I am sorry if I left my question a bit vague. Well its not assumed that it is Linear in the definition.The second equation is sort of how the Derivative is defined which is got by the limit based one which I am sure you know of. –  Vishesh Aug 30 '12 at 12:07

4 Answers 4

up vote 2 down vote accepted

There are basically two popular approaches to differentiability, in high dimension. Let us consider a map $f \colon \mathbb{R}^n \to \mathbb{R}$ and a point $c \in \mathbb{R}$. The case of a vector-valued function is slightly more involved.

  1. The function $f$ is differentiable at $c$ if the partial derivatives $$\frac{\partial f}{\partial x_1}(c),\ldots,\frac{\partial f}{\partial x_n}(c)$$ exist and moreover $$f(x)=f(c)+\sum_{j=1}^n \frac{\partial f}{\partial x_j}(c)h_j + o(\|h\|)$$ as $h \to 0$. In this case, the map $$f'(c) \colon h \mapsto \left\langle \begin{pmatrix} \partial f(c)/\partial x_1 \\ \vdots \\ \partial f(c)/\partial x_n \end{pmatrix} \mid \begin{pmatrix} h_1 \\ \vdots \\ h_n \end{pmatrix}\right\rangle = \sum_{j=1}^n \frac{\partial f}{\partial x_j}(c)h_j$$ is the derivative of $f$ at $c$.
  2. The function $f$ is differentiable at $c$ if there exists a (continuous) linear map $f'(c) \colon \mathbb{R}^n \to \mathbb{R}$ such that $$f(x)=f(c)+f'(c)h + o(\|h\|)$$ as $h \to 0$. In this case, the derivative is $f'(c)$.
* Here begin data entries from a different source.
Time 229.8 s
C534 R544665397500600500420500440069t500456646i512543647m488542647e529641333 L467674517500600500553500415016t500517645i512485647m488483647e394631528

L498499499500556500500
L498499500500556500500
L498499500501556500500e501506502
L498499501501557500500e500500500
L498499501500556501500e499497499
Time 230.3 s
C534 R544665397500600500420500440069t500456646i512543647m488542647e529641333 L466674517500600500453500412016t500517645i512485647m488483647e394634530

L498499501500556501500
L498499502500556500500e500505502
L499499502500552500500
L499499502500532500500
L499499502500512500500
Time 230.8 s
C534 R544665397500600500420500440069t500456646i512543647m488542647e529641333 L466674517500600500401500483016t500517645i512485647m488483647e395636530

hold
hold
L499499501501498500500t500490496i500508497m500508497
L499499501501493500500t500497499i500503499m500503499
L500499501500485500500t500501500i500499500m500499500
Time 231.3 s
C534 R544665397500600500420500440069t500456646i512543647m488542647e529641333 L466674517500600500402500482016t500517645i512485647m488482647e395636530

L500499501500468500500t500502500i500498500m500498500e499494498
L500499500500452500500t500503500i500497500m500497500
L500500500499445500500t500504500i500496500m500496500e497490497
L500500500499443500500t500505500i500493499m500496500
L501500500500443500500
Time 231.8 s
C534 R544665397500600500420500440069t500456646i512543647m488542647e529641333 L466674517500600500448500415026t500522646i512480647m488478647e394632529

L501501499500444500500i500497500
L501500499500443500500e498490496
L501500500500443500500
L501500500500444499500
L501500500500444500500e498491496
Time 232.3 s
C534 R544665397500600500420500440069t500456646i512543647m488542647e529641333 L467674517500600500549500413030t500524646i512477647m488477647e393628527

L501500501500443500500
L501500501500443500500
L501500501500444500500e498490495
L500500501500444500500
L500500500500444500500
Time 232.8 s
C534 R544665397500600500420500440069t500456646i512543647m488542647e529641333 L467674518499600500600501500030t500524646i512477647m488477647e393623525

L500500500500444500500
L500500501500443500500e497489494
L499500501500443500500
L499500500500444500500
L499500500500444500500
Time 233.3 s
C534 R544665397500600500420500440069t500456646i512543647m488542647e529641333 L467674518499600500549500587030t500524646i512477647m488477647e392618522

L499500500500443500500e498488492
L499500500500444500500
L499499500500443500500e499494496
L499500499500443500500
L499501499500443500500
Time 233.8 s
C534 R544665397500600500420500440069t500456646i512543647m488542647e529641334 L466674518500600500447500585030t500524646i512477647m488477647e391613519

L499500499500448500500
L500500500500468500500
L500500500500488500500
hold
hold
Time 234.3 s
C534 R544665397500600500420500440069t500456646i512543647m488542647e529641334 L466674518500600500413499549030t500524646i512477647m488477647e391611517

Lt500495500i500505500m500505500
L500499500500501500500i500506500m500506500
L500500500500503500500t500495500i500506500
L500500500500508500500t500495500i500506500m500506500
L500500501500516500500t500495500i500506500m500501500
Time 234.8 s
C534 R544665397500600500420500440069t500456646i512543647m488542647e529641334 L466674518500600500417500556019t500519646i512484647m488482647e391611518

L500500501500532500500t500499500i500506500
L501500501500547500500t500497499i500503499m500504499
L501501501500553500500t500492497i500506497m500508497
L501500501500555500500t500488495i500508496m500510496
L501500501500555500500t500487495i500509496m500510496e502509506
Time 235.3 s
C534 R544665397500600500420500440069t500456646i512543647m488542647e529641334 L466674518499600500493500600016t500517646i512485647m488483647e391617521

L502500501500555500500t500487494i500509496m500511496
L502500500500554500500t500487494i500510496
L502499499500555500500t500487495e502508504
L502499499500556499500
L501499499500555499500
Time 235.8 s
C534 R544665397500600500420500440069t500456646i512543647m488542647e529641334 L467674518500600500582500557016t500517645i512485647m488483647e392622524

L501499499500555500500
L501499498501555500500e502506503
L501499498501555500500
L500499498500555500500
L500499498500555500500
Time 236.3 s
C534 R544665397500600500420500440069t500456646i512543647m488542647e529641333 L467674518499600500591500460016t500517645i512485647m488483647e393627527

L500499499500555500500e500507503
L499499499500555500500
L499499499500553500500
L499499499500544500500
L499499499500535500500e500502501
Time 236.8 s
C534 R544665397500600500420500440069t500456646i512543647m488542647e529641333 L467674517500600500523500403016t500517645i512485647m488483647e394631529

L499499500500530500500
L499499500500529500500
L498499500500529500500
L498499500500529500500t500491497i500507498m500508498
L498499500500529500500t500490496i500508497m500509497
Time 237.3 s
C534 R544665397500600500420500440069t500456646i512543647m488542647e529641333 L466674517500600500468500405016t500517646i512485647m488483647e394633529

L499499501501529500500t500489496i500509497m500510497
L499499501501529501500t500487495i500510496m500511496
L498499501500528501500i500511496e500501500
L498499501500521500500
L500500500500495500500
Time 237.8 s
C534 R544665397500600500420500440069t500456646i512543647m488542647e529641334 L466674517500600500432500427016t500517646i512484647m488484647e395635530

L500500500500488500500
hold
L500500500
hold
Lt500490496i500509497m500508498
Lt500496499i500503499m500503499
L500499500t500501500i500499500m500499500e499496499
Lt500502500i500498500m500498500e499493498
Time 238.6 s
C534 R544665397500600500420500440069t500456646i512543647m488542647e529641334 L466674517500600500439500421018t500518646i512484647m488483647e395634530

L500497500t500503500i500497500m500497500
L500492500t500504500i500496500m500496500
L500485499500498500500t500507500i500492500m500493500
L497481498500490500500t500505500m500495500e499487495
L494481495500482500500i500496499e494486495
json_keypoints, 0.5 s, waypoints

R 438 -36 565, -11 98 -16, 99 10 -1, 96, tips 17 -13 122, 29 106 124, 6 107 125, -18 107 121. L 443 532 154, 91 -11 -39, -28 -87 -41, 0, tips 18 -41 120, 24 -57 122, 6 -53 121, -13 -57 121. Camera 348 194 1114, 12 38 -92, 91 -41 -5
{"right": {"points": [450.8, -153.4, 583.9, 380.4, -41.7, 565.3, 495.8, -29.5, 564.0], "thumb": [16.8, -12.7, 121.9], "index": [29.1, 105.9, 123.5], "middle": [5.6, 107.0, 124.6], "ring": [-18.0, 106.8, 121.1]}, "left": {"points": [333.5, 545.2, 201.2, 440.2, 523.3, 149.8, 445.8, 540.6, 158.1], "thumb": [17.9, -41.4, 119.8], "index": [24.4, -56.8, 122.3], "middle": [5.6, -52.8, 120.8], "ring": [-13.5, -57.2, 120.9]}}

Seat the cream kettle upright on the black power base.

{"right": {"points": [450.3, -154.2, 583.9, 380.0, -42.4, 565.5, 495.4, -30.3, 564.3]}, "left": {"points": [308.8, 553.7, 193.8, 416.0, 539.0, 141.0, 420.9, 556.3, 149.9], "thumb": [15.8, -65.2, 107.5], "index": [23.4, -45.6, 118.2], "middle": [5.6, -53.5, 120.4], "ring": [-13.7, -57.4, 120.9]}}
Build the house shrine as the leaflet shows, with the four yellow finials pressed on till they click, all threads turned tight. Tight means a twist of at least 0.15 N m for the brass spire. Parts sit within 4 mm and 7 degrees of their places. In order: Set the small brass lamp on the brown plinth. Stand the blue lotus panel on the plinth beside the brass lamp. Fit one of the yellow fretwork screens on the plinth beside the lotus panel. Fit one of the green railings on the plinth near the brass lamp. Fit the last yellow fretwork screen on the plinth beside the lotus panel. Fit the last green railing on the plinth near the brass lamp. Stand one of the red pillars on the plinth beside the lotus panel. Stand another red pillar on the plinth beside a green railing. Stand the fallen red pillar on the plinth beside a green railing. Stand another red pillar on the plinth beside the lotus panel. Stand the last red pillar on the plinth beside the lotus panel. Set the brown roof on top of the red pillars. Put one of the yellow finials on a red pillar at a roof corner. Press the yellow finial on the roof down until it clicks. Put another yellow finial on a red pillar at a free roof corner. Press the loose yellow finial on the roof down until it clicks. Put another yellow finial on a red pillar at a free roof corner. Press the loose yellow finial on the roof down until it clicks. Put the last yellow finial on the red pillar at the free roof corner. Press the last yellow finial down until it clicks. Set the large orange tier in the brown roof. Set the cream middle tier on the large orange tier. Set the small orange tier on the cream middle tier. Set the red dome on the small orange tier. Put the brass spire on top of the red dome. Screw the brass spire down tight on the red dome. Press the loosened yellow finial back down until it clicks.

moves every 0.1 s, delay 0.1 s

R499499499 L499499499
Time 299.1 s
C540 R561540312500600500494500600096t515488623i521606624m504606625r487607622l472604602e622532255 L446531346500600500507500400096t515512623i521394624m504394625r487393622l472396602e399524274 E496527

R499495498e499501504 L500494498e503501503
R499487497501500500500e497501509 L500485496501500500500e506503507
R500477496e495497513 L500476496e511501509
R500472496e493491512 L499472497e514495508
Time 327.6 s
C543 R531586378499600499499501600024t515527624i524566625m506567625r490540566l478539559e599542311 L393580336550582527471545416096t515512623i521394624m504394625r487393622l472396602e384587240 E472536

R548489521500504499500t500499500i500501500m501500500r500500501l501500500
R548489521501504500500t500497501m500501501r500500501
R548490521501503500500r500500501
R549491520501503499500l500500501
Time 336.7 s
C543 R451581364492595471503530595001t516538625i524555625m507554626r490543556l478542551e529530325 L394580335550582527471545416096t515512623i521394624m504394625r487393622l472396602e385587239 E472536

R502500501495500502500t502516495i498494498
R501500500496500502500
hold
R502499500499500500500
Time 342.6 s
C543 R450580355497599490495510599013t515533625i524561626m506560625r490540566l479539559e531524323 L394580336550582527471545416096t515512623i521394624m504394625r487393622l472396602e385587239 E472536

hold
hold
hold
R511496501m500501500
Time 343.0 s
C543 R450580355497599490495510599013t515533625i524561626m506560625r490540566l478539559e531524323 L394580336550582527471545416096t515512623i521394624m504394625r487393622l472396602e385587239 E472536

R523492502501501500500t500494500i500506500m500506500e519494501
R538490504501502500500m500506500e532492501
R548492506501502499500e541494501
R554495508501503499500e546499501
As you can see, the linearity of $f'(c)$ is inside the definition 2. In case 1. it is immediate to check that $f'(c)$ is linear.

The second definition can be given in infinite-dimensional normed spaces, where also the continuity of linear maps is not for free. Definition 1. is confined to finite-dimensional normed spaces.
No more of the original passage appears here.